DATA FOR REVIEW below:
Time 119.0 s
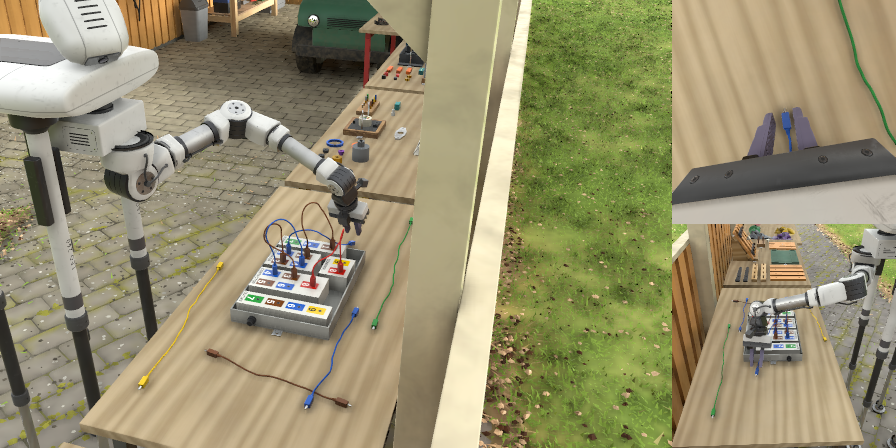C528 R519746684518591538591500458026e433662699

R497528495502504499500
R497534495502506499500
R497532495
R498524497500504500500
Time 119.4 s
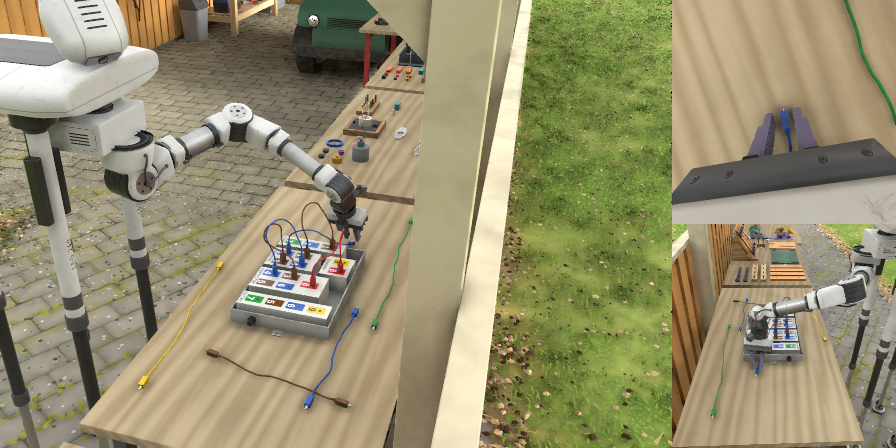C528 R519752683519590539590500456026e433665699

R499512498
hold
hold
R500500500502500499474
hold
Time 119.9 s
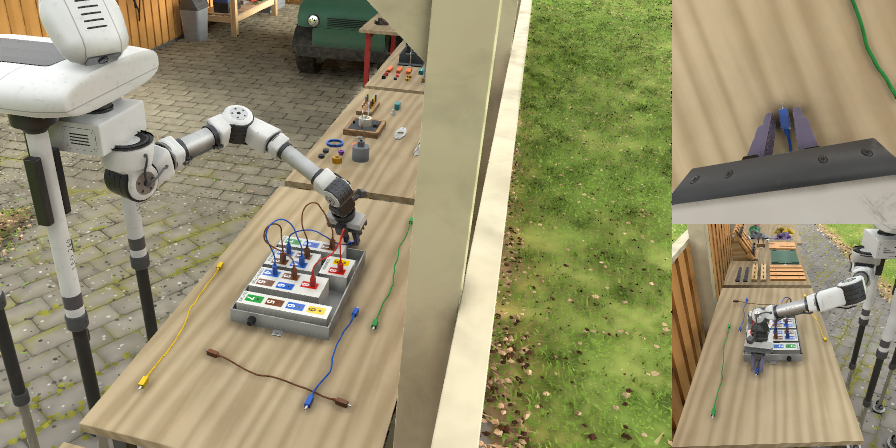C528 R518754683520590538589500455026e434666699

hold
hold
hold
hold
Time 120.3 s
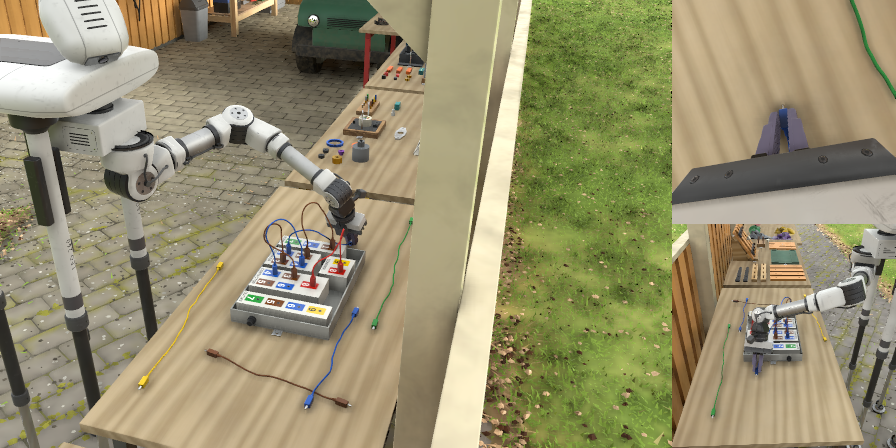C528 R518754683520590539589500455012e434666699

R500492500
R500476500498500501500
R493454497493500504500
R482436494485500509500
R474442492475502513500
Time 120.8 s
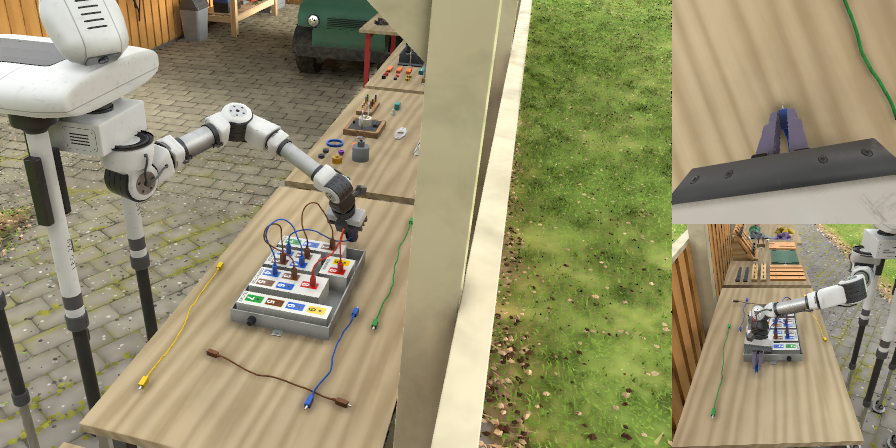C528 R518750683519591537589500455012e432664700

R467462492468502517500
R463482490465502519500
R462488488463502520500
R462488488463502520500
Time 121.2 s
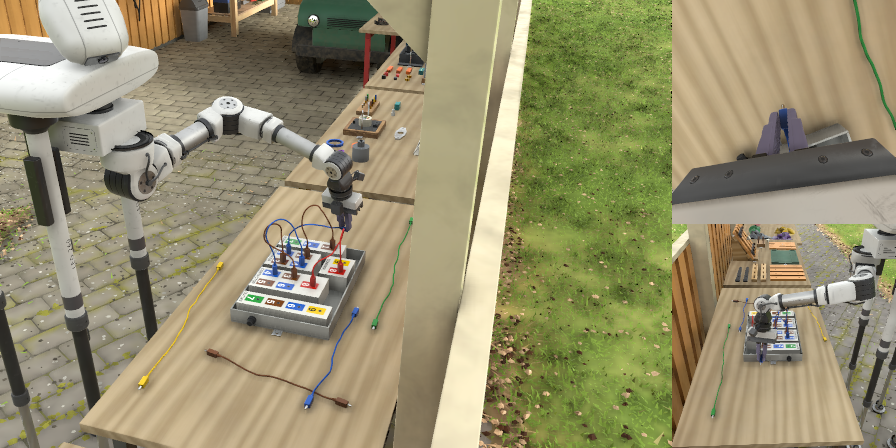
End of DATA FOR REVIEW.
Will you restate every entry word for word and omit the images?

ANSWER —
Time 119.0 s
C528 R519746684518591538591500458026e433662699

R497528495502504499500
R497534495502506499500
R497532495
R498524497500504500500
Time 119.4 s
C528 R519752683519590539590500456026e433665699

R499512498
hold
hold
R500500500502500499474
hold
Time 119.9 s
C528 R518754683520590538589500455026e434666699

hold
hold
hold
hold
Time 120.3 s
C528 R518754683520590539589500455012e434666699

R500492500
R500476500498500501500
R493454497493500504500
R482436494485500509500
R474442492475502513500
Time 120.8 s
C528 R518750683519591537589500455012e432664700

R467462492468502517500
R463482490465502519500
R462488488463502520500
R462488488463502520500
Time 121.2 s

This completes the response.